Campus, a two-year-old, San Francisco-based startup that rented out rooms in some 34 houses in the San Francisco Bay Area and New York, is no more — meaning its more than 150 residents need to find somewhere else to live before the official closure on August 31st. The company was founded by Thiel fellow Tom Currier and presumably raised money beyond the $100,000 that Peter Thiel gives budding entrepreneurs to drop out of school. Still, it managed never to disclose as much in various reports about the company (that StrictlyVC has read, anyway). Business Insider has more here.
Politico published a meaty piece on businessman and former New York City mayor Mike Bloomberg, and among the many nuggets it holds is a breakdown of just how reliant Bloomberg Media is on those lucrative Bloomberg terminals: Per Politico: the company’s “many layers of ‘added value’ . . . the magazines, the TV channels, the specialized verticals . . . generally lose money. Lots of it. Businessweek, easily the most appealing product to consumers, reportedly burns almost $30 million a year. The TV operation has lost about $100 million a year for the past decade.”

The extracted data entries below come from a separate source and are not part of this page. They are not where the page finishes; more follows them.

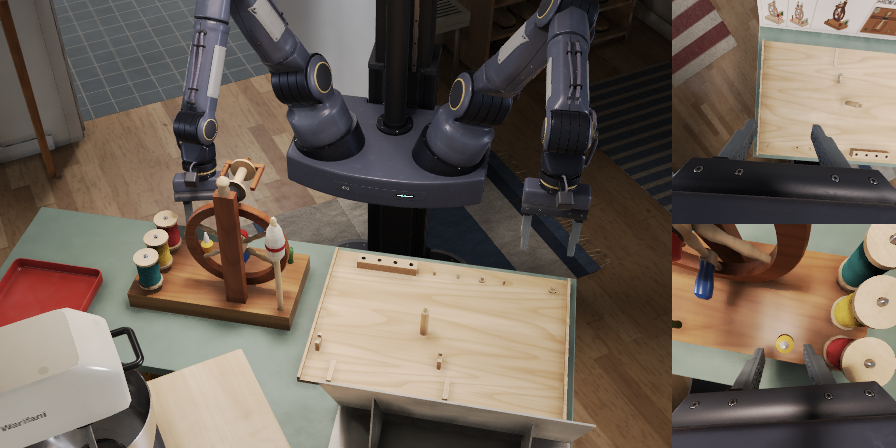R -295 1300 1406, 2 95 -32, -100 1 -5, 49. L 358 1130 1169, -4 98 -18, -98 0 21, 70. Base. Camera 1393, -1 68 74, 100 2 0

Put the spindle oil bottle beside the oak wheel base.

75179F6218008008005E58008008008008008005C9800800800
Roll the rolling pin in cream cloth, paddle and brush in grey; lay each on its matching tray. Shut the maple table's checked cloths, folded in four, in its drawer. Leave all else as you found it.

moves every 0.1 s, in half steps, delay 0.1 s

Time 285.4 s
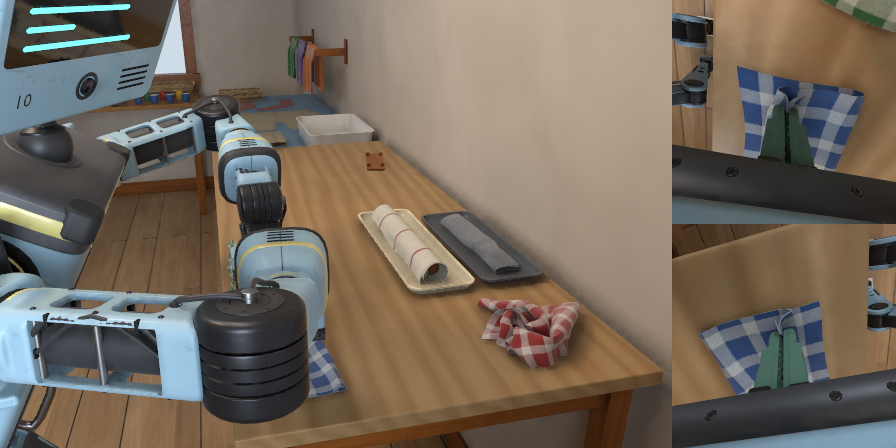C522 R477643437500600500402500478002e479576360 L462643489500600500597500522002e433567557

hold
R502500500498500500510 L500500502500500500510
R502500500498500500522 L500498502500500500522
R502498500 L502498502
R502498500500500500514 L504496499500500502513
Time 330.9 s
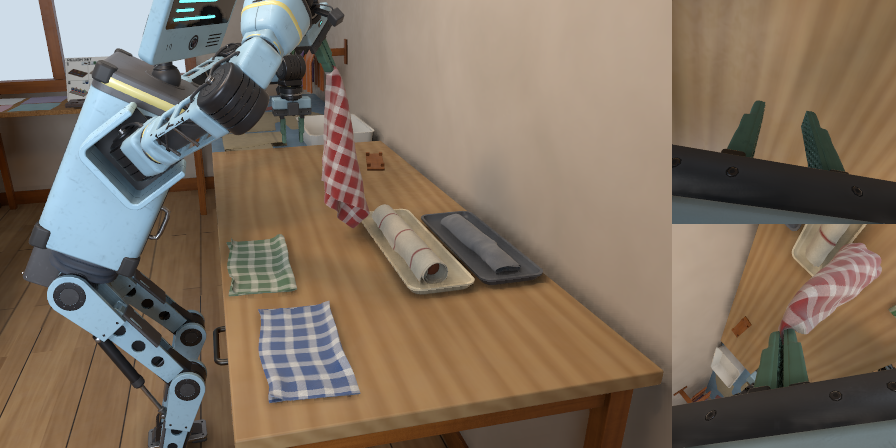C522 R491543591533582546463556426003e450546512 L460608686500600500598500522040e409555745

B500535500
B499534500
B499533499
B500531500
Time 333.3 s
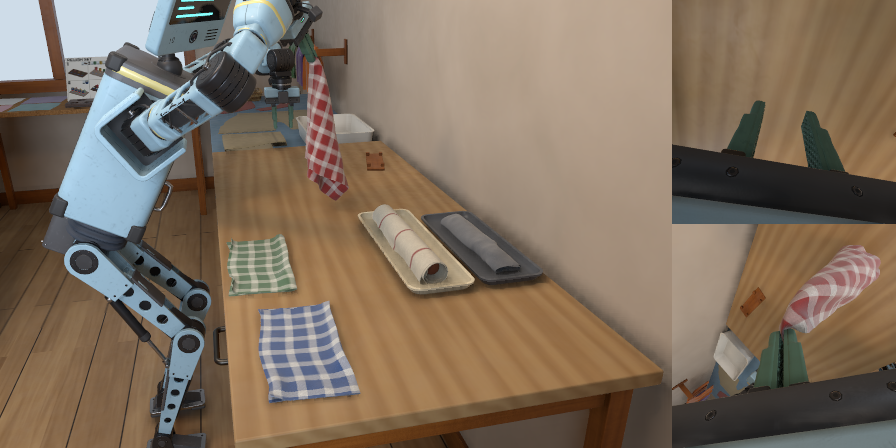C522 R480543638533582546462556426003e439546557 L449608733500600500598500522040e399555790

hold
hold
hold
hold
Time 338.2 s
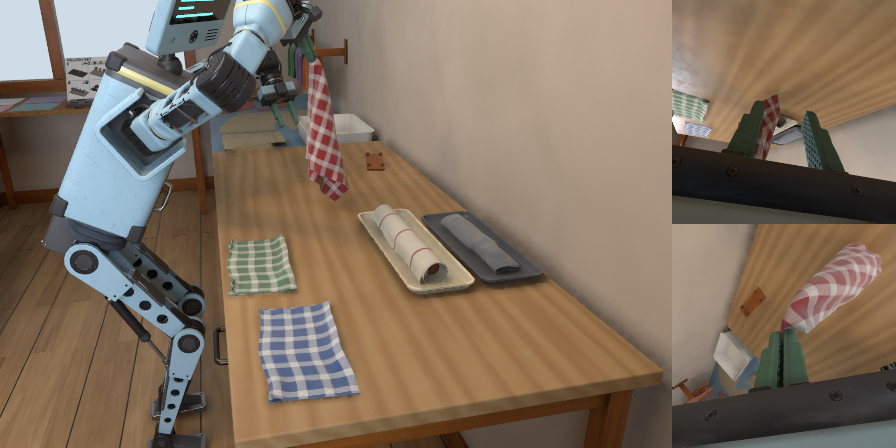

John Doerr says he “felt sick” when he first saw the gender discrimination charges brought against his firm, Kleiner Perkins, by former partner Ellen Pao. Last week, in an interview with Bloomberg TV, Doerr said, “I think it was an error to promote Ellen into an investing partner role. That didn’t work out for her. She was a really good chief of staff but not a good investor.” Video from that interview here.
Alex Stamos, the world-renowned cybersecurity expert and vocal NSA critic who now commands Yahoo‘s team of “Paranoids” to protect the company from all manner of threats, says the “vast majority of people are not safe using the internet everyday.” Vice Media profiles him here.
Facebook CEO Mark Zuckerberg with wife Priscilla Chan have donated $5 million to a scholarship program that helps young undocumented students attend college. Called TheDream.US, the program is geared toward students who come to the U.S. as children with no authorization and wish to pursue higher education. The program was cofounded in 2013 by Donald Graham, CEO of the Graham Holdings Company and a former Facebook director. USA Today has more here.
Capital One Ventures is looking to hire a junior-level manager. The job is in San Francisco.
Alipay is a phenomenon that’s difficult to fathom outside of China. Its president, Jingling Li, explains it to Fortune here.
Twenty-one amazing photos of Saturn.
Why reading can make you happier.
Here’s everyone you probably Googled last night during “True Detective.”
A vegetable-tanned English Bridle leather six-pack carrier, for your craft beers. (Warning: Bringing this to a party will get you punched in the face, or it should.)